E um dia tudo acabou. Com ela jogando livros em direção a ele. Mas ele tinha auto-estima e não aceitou tal ato passional. Mesmo que fosse por amor, hoje ela entende.

Penso que se amaram. Nunca souberam se eram correspondidos. O medo os separou. Ela instaurou o medo entre eles.

Viram-se mais uma vez. Dessa, ela passara no vestibular, e no olhar dele, o adeus já estava escrito há muito tempo. Apenas por ele ser ciente da incompatibilidade que comprometia tal amor.

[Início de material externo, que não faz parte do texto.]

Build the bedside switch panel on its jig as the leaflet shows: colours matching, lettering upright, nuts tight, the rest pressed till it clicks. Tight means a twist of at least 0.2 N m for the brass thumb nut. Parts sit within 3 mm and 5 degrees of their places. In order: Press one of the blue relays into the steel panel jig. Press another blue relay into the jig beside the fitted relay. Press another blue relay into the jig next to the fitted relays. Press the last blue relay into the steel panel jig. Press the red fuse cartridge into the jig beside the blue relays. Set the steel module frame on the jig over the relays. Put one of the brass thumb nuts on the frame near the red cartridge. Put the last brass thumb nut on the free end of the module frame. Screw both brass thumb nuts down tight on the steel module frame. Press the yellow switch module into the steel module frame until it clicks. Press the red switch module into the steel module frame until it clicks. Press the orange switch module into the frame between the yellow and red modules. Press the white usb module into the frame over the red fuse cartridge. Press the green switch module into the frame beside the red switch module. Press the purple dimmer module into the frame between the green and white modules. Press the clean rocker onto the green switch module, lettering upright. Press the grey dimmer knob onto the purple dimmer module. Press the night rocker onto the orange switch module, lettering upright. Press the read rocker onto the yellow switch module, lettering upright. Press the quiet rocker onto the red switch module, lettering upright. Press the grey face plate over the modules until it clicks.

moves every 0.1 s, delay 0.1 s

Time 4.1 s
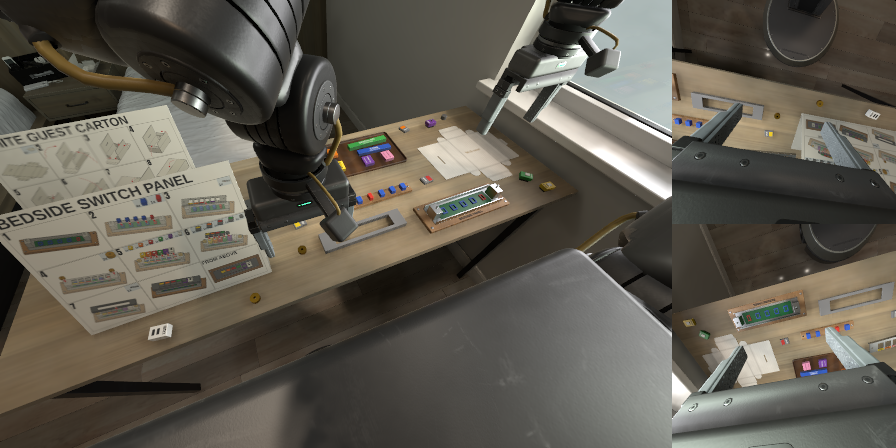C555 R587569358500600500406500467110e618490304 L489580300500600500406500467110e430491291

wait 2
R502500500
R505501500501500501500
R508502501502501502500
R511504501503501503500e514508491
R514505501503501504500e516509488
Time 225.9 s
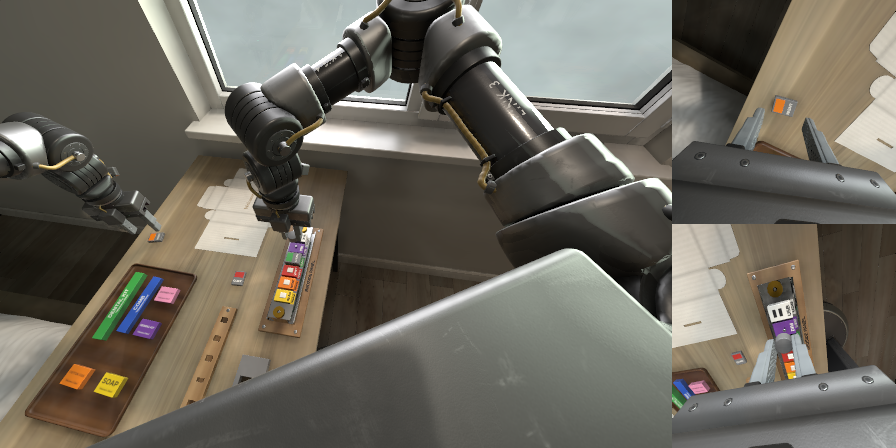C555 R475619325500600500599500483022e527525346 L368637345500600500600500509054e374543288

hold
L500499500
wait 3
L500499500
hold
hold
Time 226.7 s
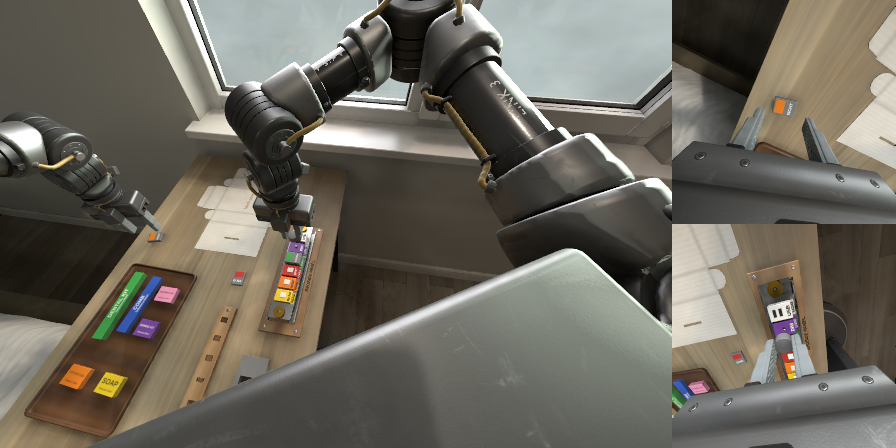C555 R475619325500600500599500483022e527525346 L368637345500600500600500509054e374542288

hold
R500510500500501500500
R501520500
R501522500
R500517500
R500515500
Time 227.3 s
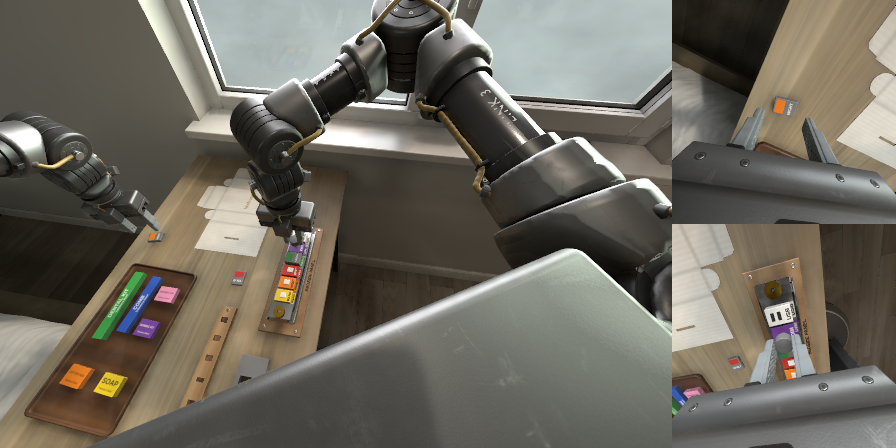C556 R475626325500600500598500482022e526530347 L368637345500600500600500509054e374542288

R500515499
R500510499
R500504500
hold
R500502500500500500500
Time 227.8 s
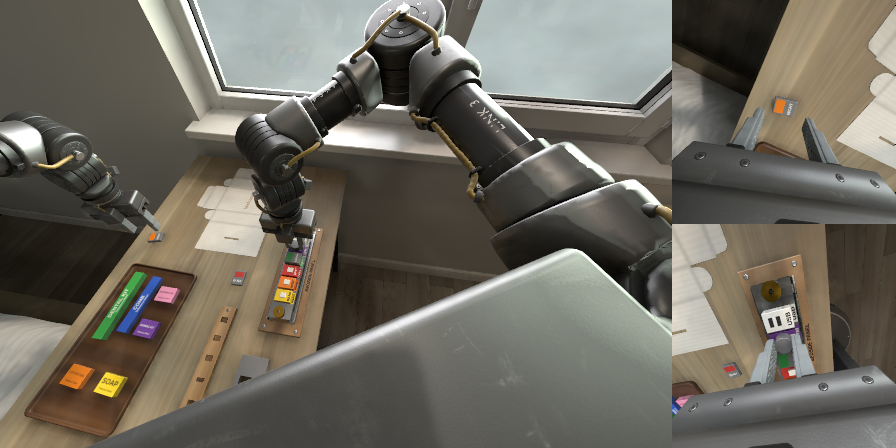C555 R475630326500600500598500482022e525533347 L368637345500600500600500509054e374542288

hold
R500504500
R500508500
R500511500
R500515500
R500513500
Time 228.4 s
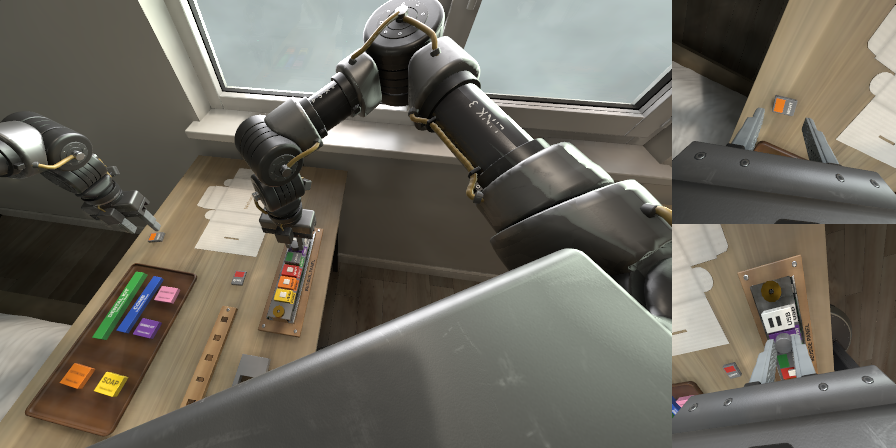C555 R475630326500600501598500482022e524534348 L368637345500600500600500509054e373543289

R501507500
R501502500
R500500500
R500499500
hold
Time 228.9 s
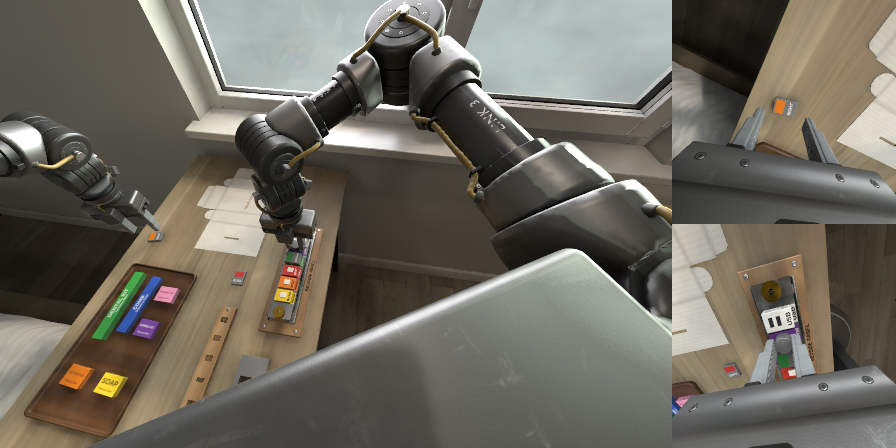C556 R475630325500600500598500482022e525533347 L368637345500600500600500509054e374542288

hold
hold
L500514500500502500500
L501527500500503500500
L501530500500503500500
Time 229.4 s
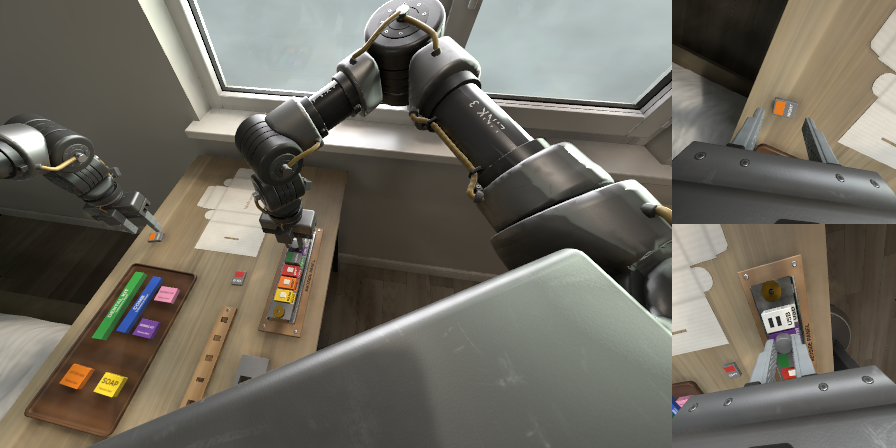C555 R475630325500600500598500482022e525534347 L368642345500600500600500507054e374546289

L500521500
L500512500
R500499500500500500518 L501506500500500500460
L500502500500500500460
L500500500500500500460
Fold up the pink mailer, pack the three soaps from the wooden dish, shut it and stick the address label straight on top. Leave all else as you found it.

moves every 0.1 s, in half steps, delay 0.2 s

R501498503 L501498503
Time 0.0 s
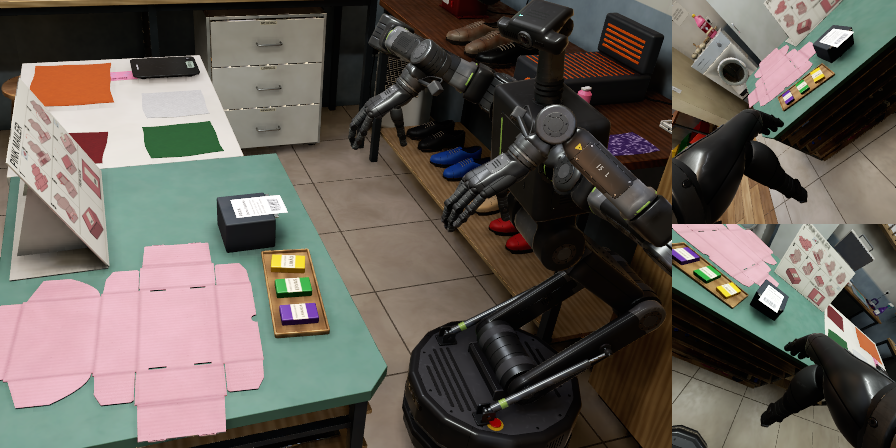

Ela, sabedora da despedida, começando a ver toda verdade de sua existência e ciente do fim, pela demora de tudo, apenas sorriu.

Nunca mais se viram. Apenas se recordam, mas chacoalham a cabeça, jogando as lembranças para bem longe de suas existências.

Hoje certamente se entenderiam. Mas nenhum dos dois sabe disso.

E nesses anos que se conheceram, se falaram raras vezes.